Club Med has had more re-inventions than Justin Timberlake. But the all-inclusive brand run by Chinese conglomerate Fosun International thinks it can finally bring the sexy — and profit — back to its 70 getaways that arc from Bali to China's Hainan Island to the French Alps and Florida.

Marketing will help, it thinks. On April 4, Club Med revealed a refreshed brand identity to customers and travel agents and its ambition to become "a more premium, family-friendly, and eco-conscious experience." More on that below.

But first, let's get some financial context.

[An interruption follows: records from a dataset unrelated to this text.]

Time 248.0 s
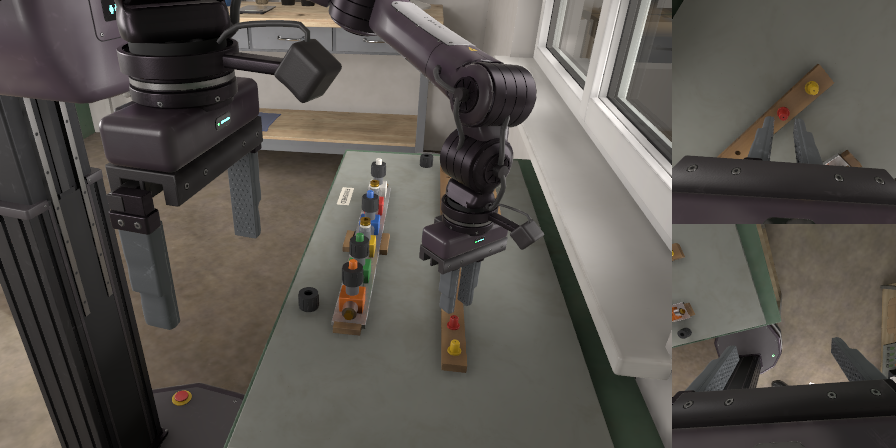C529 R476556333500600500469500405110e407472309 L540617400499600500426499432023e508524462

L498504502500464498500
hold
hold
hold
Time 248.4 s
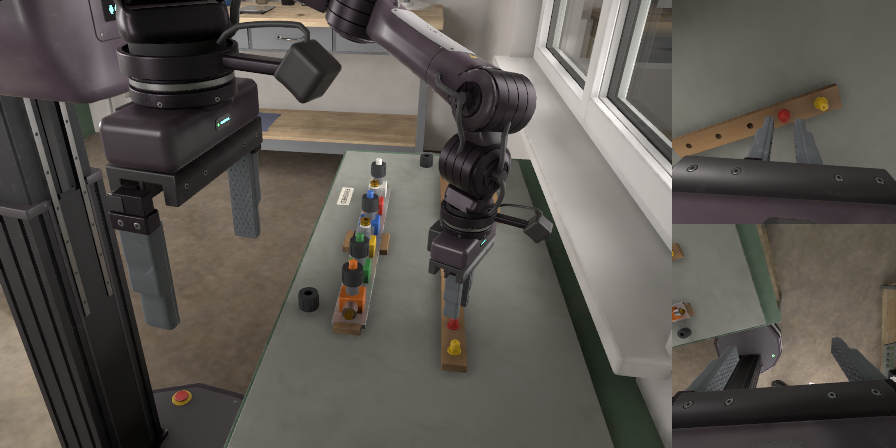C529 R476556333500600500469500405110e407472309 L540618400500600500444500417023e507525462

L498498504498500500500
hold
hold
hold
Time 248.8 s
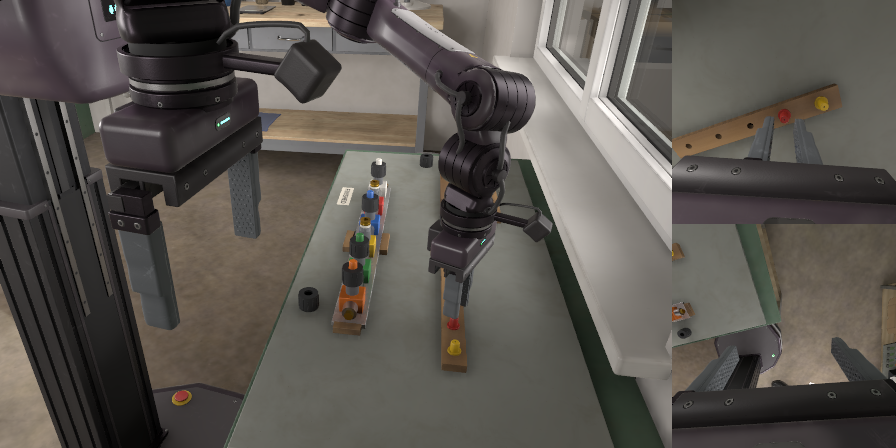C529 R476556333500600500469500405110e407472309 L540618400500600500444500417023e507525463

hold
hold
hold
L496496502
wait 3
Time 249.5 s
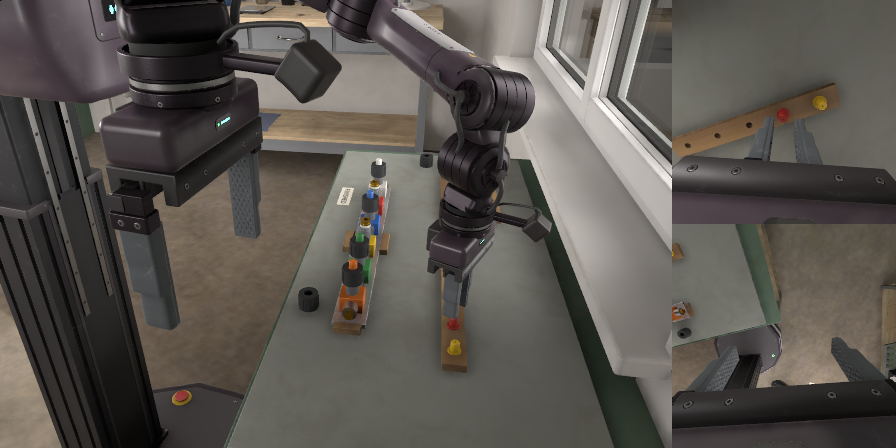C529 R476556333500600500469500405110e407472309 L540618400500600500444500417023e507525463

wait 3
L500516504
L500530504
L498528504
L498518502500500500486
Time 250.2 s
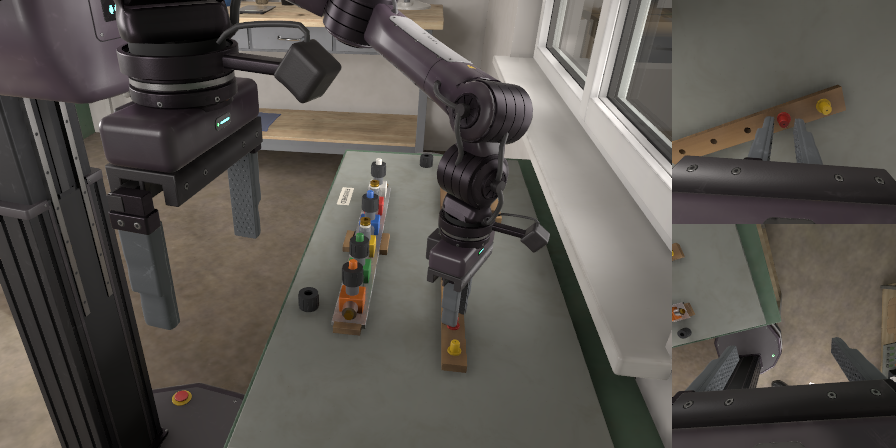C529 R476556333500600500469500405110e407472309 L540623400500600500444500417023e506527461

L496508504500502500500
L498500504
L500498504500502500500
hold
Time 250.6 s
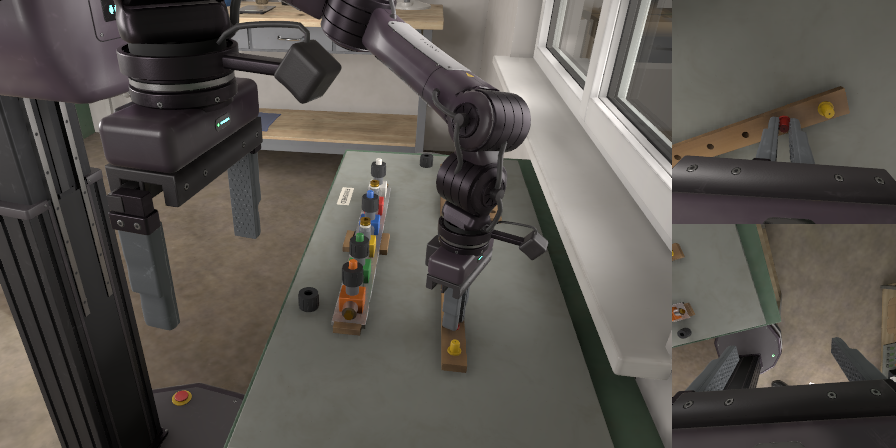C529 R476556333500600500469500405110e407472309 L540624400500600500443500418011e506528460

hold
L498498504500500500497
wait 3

Back in 2018, Fosun Tourism Group —the unit that houses Club Med — sold shares in the company. That transaction gave the tourism unit an implied market capitalization of $2.4 billion. Today its market capitalization is only $1.59 billion — a third less.

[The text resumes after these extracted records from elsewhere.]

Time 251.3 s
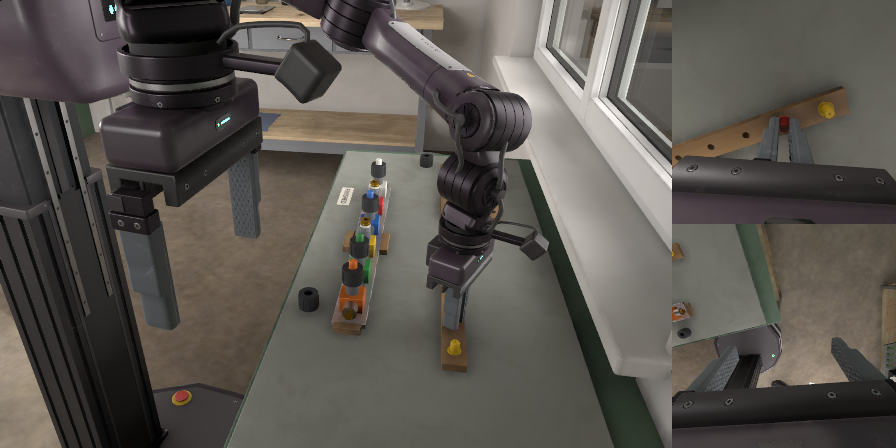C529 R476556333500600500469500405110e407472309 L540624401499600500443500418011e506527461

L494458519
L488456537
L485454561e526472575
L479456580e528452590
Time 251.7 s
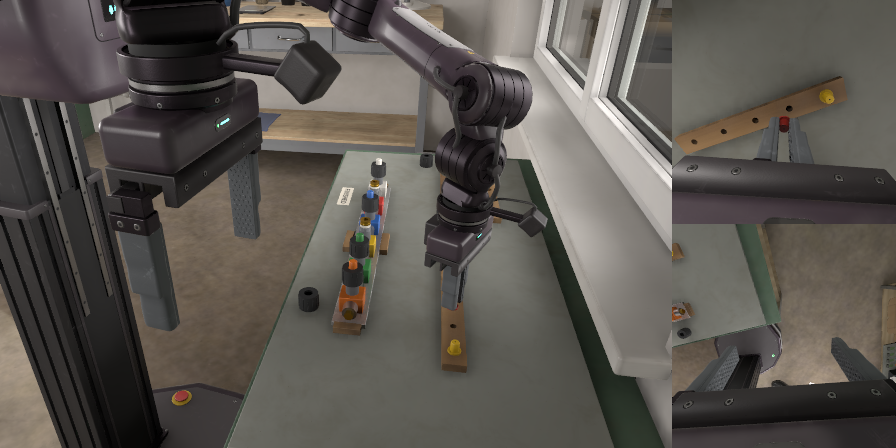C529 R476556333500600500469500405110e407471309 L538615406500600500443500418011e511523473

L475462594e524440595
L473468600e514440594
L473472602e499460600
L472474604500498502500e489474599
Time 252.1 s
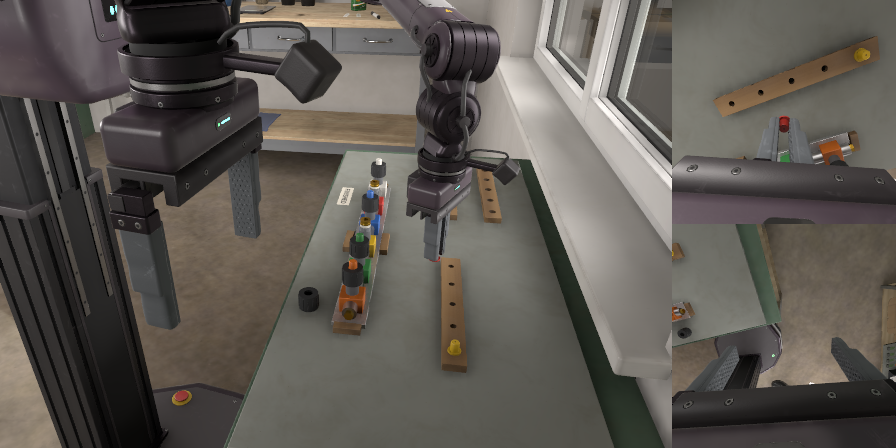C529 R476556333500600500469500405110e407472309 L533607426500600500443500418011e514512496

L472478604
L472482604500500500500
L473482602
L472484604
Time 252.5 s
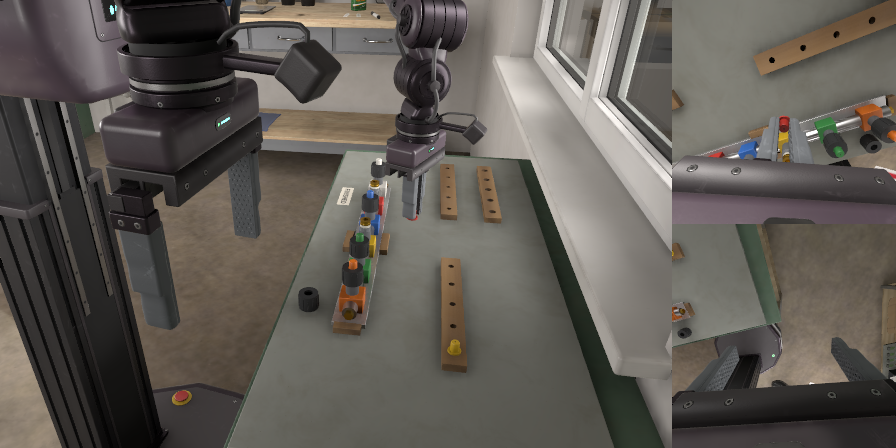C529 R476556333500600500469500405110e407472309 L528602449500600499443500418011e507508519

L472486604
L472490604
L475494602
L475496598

Last November, Bloomberg News reported that Fosun International was contemplating whether to sell Club Med.

But this week, Fosun Tourism co-president Xu Bingbin told CNBC that Club Med is "definitely not for sale." He did say, however, that his company is opening to finding "partners" to help grow its business.

Fosun Tourism released its 2022 financials last Thursday, reporting global Club Med sales of $1.75 billion, returning to 99 percent of what they were in 2019.

On the downside, Club Med has long generated profits as skimpy as a string bikini. Its 2022 operating profit was about $110 million (€98 million), compared to approximately $57 million in 2018.

On the bright side, the company's resorts have, on average, recovered 99 percent of their pre-pandemic business volume — and that's before China's domestic and outbound international travel have fully rebounded.

Yet debt remains something to watch. As of June 2018, the tourism division of Fosun had approximately $700 million in net debt. As of December 2022, its net current liabilities were about $480 million, or 56 percent of its total assets.